Внутри у Угву все сжалось еще сильнее. Он боялся лопнуть, когда наклонялся к столу положить книги.
— Рагу, сэр. Очень вкусное рагу, сэр.
— Рагу? Ладно, попробую.
— Да, сэр!
— Зови меня Оденигбо! — отрезал Хозяин по пути в ванную.
Подав рагу с рисом, Угву встал в дверях кухни, наблюдая за Хозяином. Тот взял вилку, попробовал кусочек, другой. И воскликнул: «Превосходно, друг мой!»
— Сэр, я могу посадить травы на грядке. Чтобы и дальше готовить рагу.
— На грядке? — Хозяин хлебнул воды, перевернул страницу журнала. — Нет, нет, нет!
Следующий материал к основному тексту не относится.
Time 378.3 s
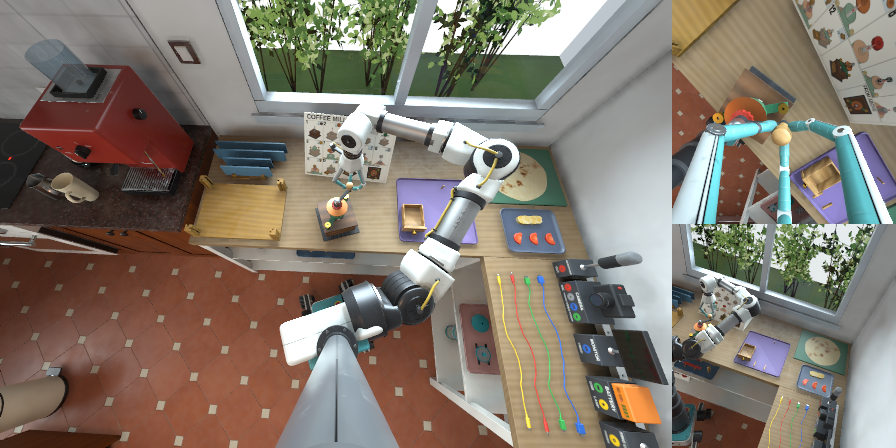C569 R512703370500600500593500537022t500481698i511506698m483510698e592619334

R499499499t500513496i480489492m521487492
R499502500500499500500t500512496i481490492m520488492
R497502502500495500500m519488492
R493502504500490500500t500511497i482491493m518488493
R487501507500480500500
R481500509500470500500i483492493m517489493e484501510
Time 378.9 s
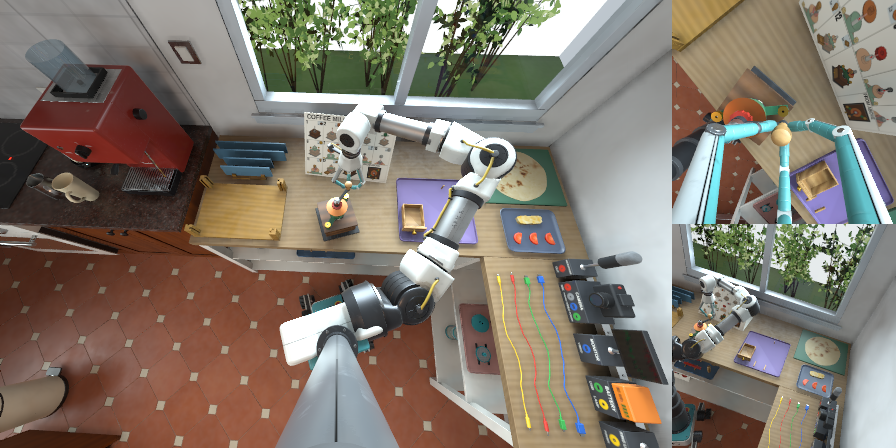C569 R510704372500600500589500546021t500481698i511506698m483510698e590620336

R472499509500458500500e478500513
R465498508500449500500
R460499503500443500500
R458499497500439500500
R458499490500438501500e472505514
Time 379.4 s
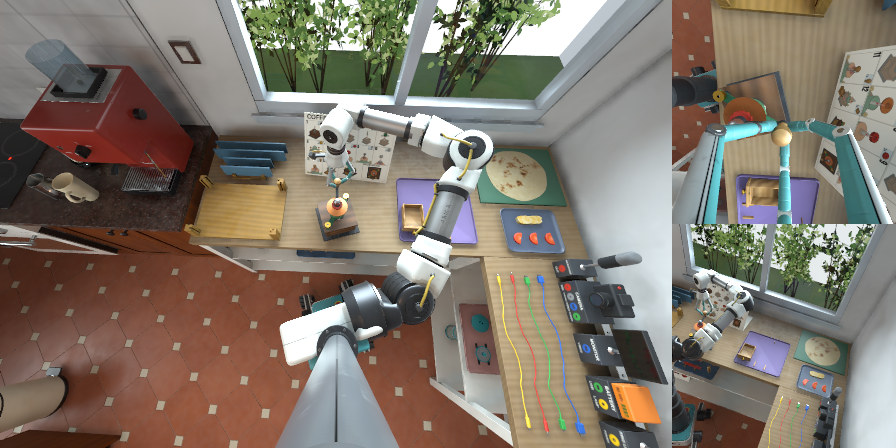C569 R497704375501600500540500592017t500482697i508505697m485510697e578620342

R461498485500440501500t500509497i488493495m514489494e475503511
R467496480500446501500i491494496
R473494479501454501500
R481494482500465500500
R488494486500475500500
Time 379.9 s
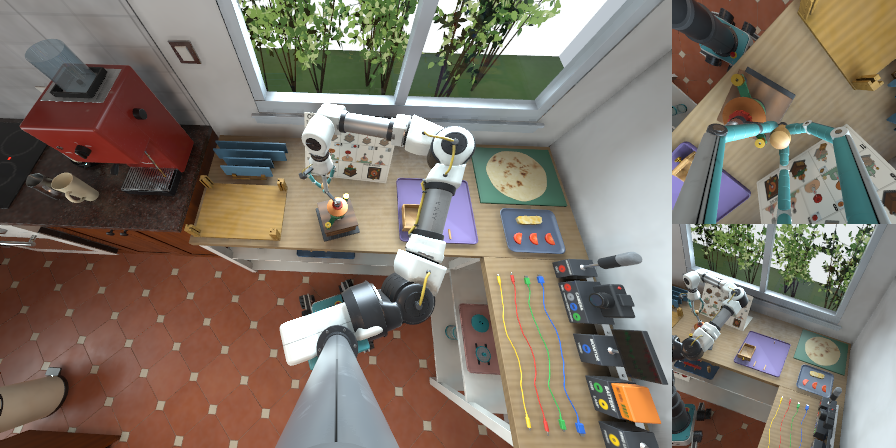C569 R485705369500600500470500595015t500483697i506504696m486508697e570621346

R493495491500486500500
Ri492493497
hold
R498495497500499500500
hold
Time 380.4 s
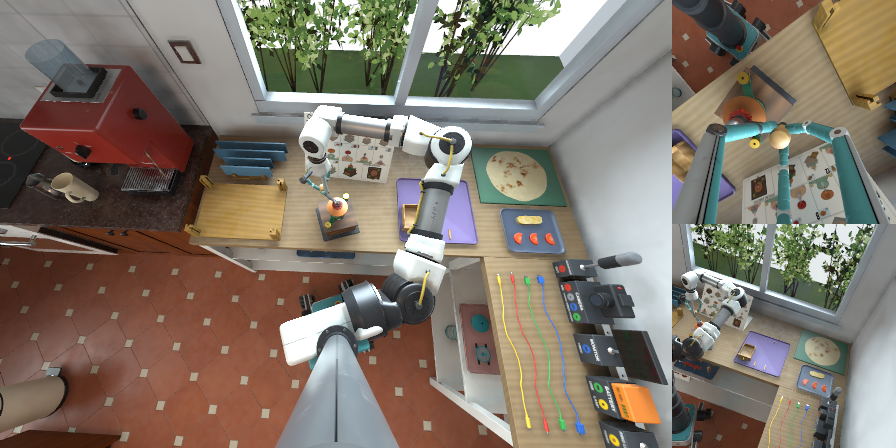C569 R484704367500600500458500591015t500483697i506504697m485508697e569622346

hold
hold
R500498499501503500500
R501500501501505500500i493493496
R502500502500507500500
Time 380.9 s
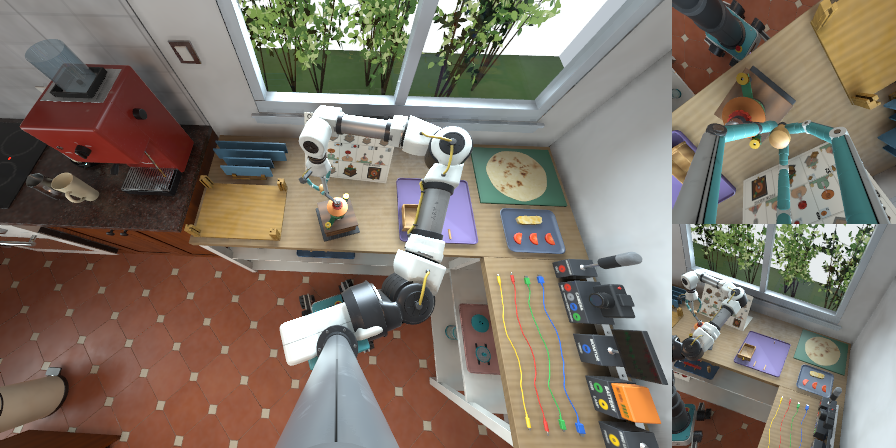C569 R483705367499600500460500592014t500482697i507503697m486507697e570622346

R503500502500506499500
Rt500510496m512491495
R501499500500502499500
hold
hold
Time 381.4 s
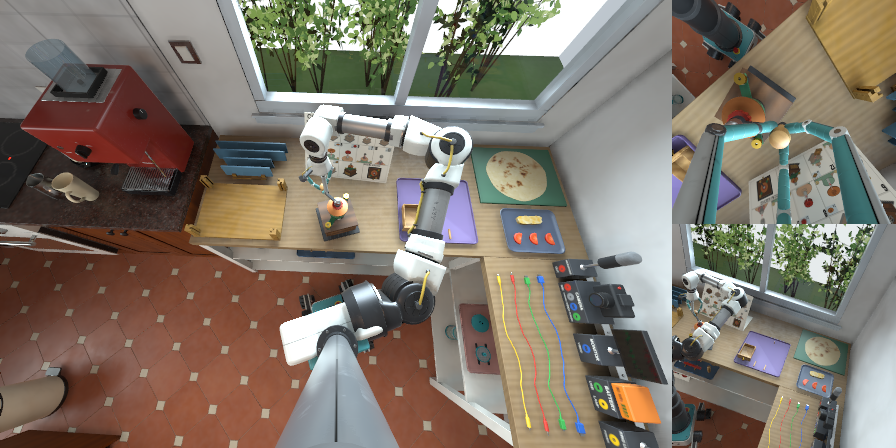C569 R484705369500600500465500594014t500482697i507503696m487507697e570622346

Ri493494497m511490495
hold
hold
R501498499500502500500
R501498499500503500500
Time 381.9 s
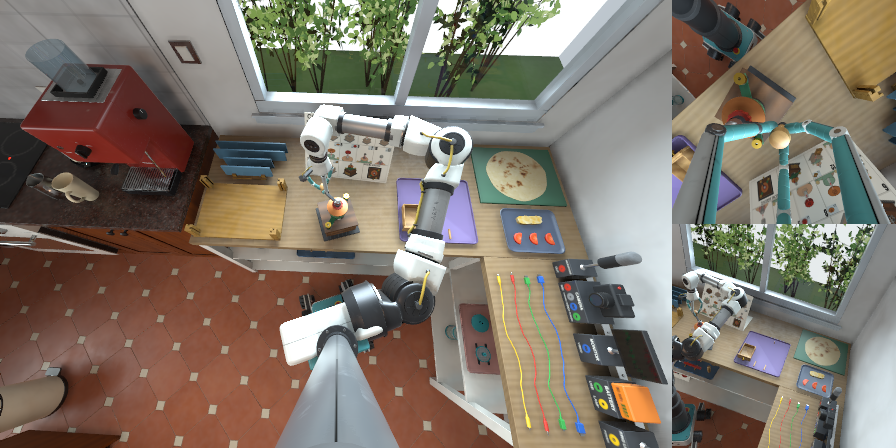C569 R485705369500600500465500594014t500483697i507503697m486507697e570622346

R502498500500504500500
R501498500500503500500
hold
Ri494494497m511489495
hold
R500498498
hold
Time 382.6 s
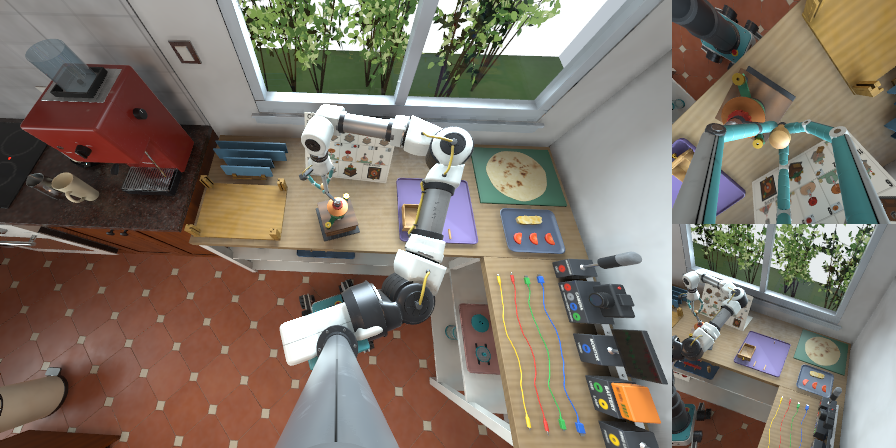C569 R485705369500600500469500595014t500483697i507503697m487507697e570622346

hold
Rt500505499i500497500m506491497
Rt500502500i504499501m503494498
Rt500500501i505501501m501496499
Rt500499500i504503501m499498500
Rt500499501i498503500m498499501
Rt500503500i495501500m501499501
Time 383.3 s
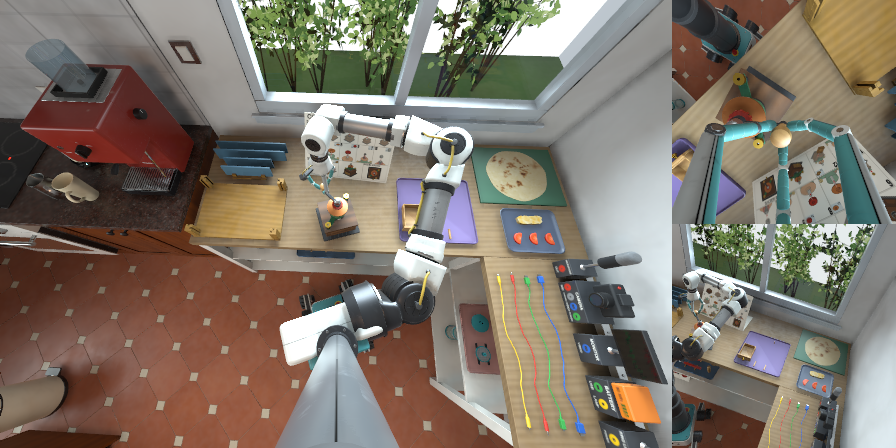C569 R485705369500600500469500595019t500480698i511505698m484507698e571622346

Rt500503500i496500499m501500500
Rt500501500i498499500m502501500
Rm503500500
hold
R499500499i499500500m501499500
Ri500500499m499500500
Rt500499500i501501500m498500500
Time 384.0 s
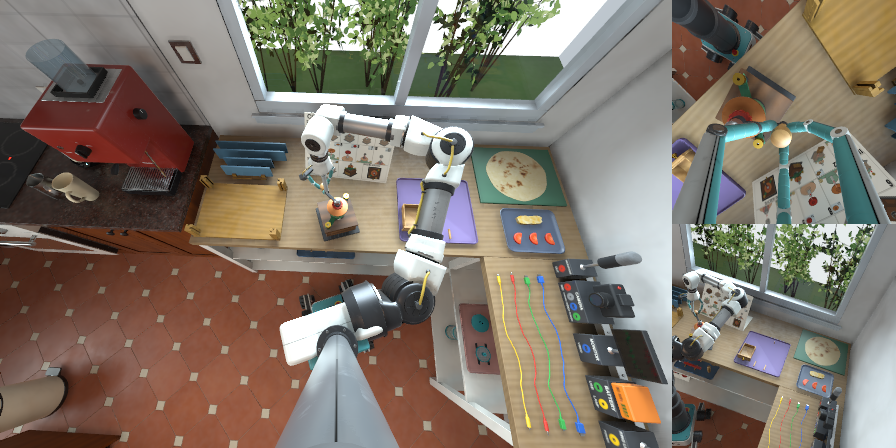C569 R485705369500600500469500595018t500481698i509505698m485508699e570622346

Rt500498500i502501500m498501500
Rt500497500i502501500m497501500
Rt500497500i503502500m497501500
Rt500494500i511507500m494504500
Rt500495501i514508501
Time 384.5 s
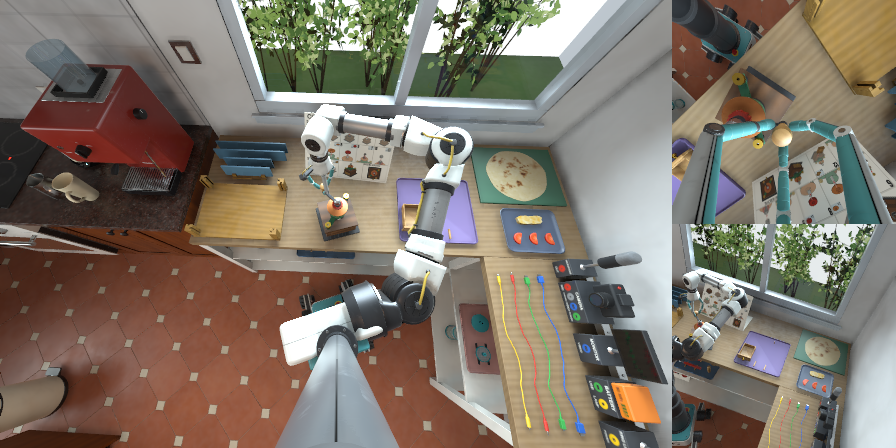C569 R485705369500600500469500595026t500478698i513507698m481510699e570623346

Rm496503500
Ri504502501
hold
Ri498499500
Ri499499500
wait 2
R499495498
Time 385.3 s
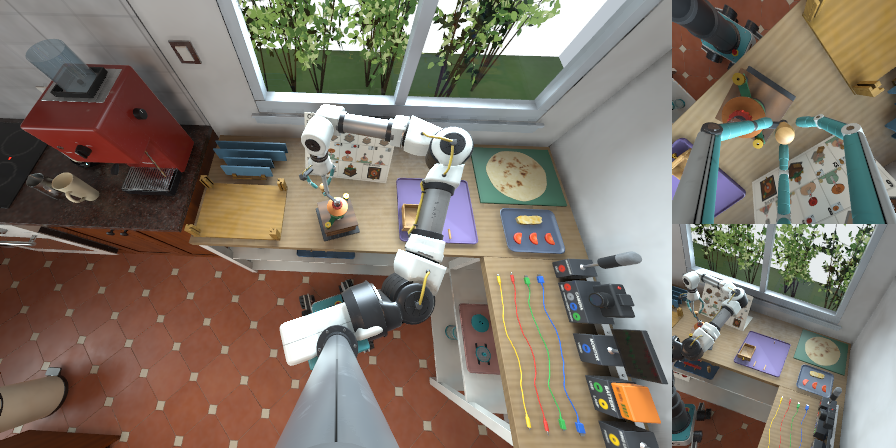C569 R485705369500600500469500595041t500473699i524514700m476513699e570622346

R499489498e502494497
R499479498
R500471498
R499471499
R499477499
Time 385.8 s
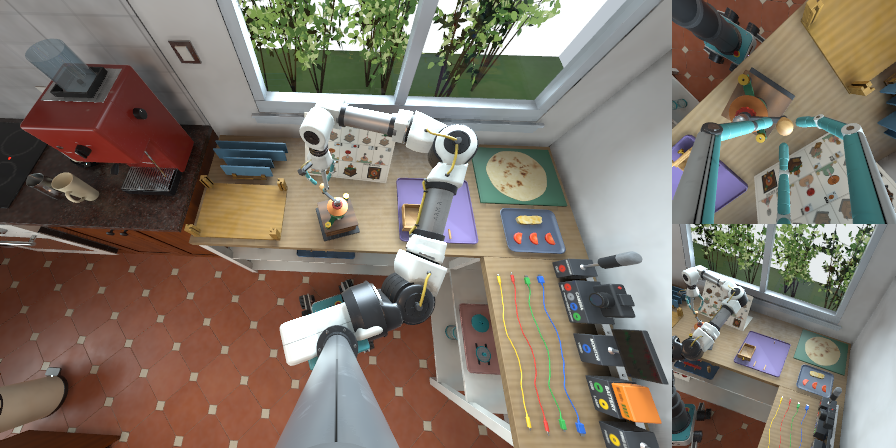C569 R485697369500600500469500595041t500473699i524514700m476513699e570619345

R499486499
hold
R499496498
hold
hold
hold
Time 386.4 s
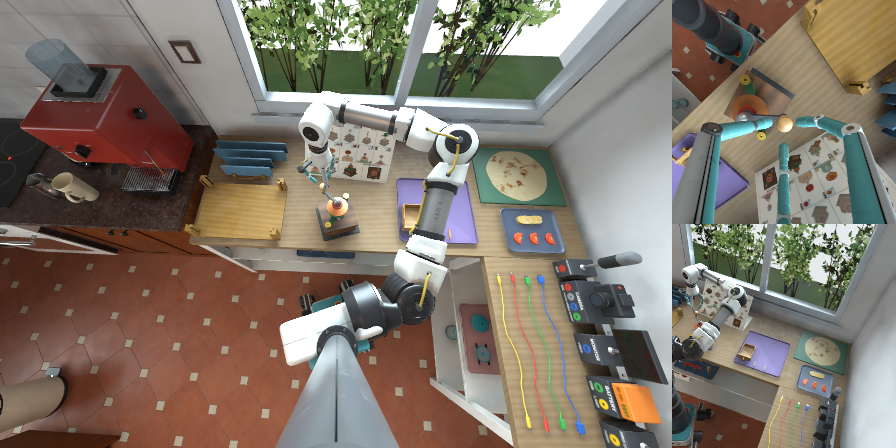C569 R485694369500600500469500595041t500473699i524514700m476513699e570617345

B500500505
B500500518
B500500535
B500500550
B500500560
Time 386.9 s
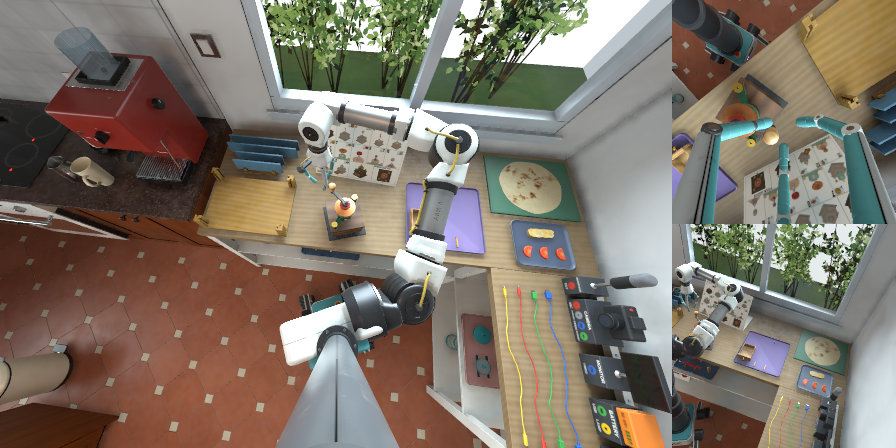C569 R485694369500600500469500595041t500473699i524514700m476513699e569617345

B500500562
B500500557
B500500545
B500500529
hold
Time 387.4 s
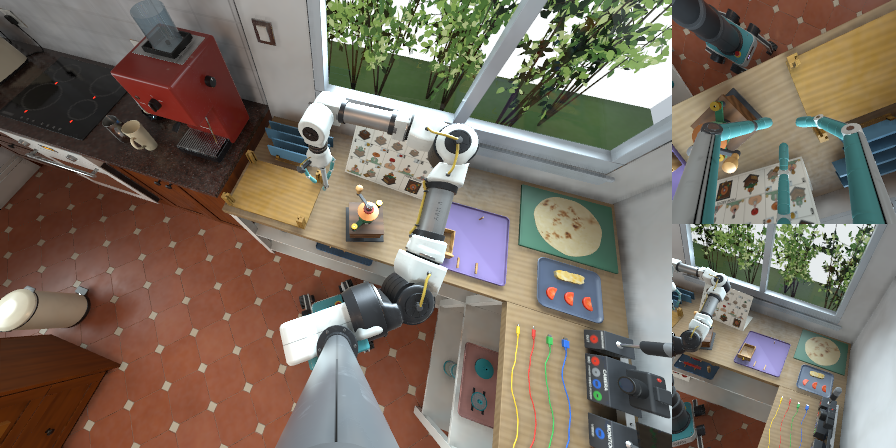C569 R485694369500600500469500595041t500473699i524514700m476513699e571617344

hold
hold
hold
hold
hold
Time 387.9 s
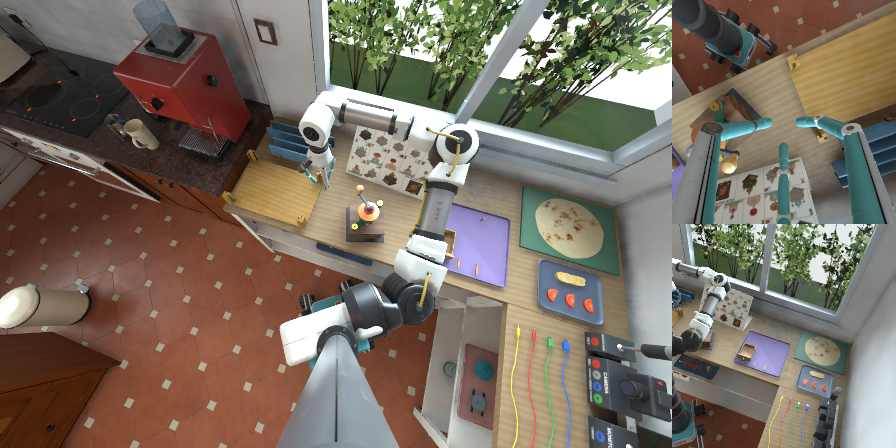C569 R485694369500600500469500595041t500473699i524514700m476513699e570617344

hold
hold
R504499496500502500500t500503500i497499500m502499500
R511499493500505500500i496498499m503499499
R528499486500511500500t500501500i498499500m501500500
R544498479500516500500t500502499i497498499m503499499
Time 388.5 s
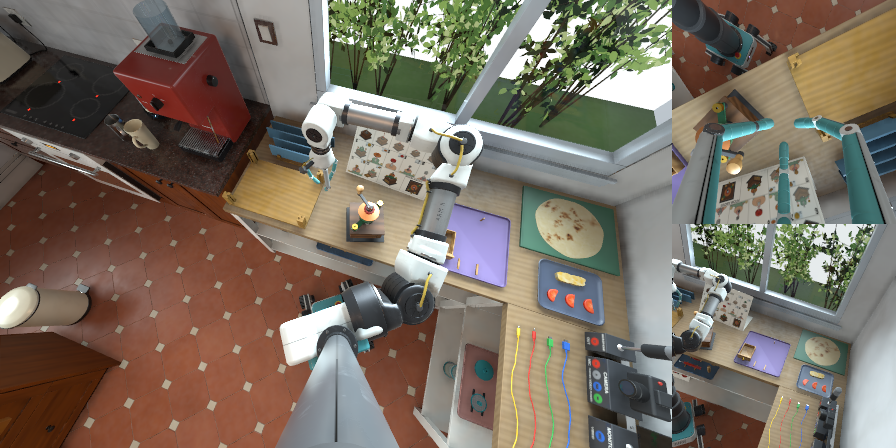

Твое дело — дом, а садом пусть Джомо занимается. Разделение труда, друг мой. Нужна будет зелень — попросим Джомо.
— Да, сэр, — Угву понравилось, как прозвучало по — английски «разделение труда, друг мой», хотя сам он уже присмотрел втихаря подходящее место для огорода — возле флигеля для слуг, куда Хозяин никогда не ходил. Нельзя доверять Джомо грядку с зеленью, надо ухаживать за ней самому, когда Хозяина нет, — чтобы никогда не переводилась аригбе, трава прощения. Лишь к вечеру Угву понял, что Хозяин забыл про сожженный носок еще до прихода домой.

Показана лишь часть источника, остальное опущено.